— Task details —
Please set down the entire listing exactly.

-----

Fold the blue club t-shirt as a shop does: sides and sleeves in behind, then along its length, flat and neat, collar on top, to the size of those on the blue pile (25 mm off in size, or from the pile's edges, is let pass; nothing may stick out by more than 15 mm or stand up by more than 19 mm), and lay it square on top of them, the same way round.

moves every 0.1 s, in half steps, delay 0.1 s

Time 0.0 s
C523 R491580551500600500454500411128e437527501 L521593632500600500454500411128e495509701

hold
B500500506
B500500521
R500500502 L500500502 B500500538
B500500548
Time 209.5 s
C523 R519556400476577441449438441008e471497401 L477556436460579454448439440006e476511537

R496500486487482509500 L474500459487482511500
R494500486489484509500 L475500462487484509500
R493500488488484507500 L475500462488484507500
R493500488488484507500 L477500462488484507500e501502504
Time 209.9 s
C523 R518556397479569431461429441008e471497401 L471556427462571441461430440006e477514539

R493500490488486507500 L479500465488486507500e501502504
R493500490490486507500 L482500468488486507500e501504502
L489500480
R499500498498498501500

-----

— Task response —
Fold the blue club t-shirt as a shop does: sides and sleeves in behind, then along its length, flat and neat, collar on top, to the size of those on the blue pile (25 mm off in size, or from the pile's edges, is let pass; nothing may stick out by more than 15 mm or stand up by more than 19 mm), and lay it square on top of them, the same way round.

moves every 0.1 s, in half steps, delay 0.1 s

Time 0.0 s
C523 R491580551500600500454500411128e437527501 L521593632500600500454500411128e495509701

hold
B500500506
B500500521
R500500502 L500500502 B500500538
B500500548
Time 209.5 s
C523 R519556400476577441449438441008e471497401 L477556436460579454448439440006e476511537

R496500486487482509500 L474500459487482511500
R494500486489484509500 L475500462487484509500
R493500488488484507500 L475500462488484507500
R493500488488484507500 L477500462488484507500e501502504
Time 209.9 s
C523 R518556397479569431461429441008e471497401 L471556427462571441461430440006e477514539

R493500490488486507500 L479500465488486507500e501502504
R493500490490486507500 L482500468488486507500e501504502
L489500480
R499500498498498501500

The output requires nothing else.